Muscarinic acetylcholine receptors are metabotropic

Muscarinic AChRs (mAChRs) are GPCRs that mediate most of the actions of ACh in the central nervous system (CNS) . Five mAChR subtypes (M 1 to M 5 ) have been identified. The mAChRs are expressed by many CNS neurons and by various effector cells, including cardiac, smooth muscle, vascular endothelial, and exocrine gland cells. Many of these cells express two or more mAChR subtypes; this results in a diverse array of postsynaptic responses. Activation of mAChRs can lead to phosphoinositide hydrolysis and IP 3 -activated Ca 2+ release from the S/ER, to inhibition of adenylyl cyclase and reduction of cAMP levels, or to activation of Kir channels ( Box 8.5 ).

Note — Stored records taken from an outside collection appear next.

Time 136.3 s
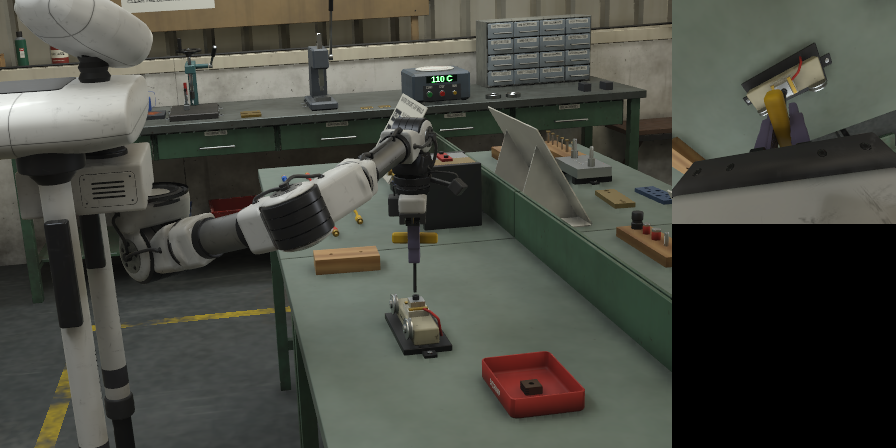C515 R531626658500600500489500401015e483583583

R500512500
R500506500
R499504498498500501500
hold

In the brain, activation of M 1 -, M 2 -, and M 5 -mAChRs modulates region-specific release of some neurotransmitters, including ACh (through autoreceptors ), dopamine, and GABA, and inhibition of certain nAChRs. The multiple underlying mechanisms include, among others, the phosphoinositide-Ca 2+ -PKC cascade (phosphoinositide cascade ), opening of Kir channels, and protein kinase-mediated modulation of N- and P/Q type voltage-gated Ca 2+ channels ( Table 8.2 ). Agonists and antagonists of specific mAChR subtypes have been developed to alleviate symptoms of Alzheimer’s disease and schizophrenia by augmenting and antagonizing cholinergic transmission, respectively.

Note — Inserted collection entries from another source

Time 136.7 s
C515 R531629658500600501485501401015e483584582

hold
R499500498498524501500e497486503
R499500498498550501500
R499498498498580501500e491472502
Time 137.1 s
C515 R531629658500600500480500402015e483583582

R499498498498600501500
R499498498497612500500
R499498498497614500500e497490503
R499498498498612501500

The mAChRs modulate sympathetic and parasympathetic ganglionic function by altering neuronal excitability. Classic examples of parasympathetic effects are slowing of the heart, contraction of bladder and airway smooth muscles, endothelium-mediated vasodilation, and secretion of fluid and electrolytes by the salivary glands. M 2 -, M 3 - and M 4 -mAChRs mediate cardiac slowing by activating, respectively, a Kir channel and two different slowly-opening voltage-gated K + channels. The mAChR-triggered, Ca 2+ -dependent salivary secretions and bladder and airway smooth muscle contractions are activated, in part, by phospholipase C-mediated generation of IP 3 and consequent mobilization of Ca 2+ from the S/ER ( Fig. 13.2 ).

Muscarinic AChRs are so named because they are activated by muscarine , a toxic alkaloid found in the poisonous mushroom, Amanita muscaria. Muscarine is called a parasympathomimetic agent because it mimics the natural parasympathetic agonist, ACh. Two other toxic alkaloids, atropine , from the deadly nightshade (Atropa belladonna), and scopolamine , from other members of the nightshade plant family, are mAChR antagonists that are employed clinically. Atropine is used routinely in ophthalmology to dilate the pupil of the eye. Atropine blocks mAChRs on the pupillary constrictor muscle; the unopposed dilator muscle, which is activated by NE, then dilates the pupil. Scopolamine, which can cross the blood-brain barrier ( Box 3.5 ), is used to prevent nausea and motion sickness; its mechanism of action is still unresolved.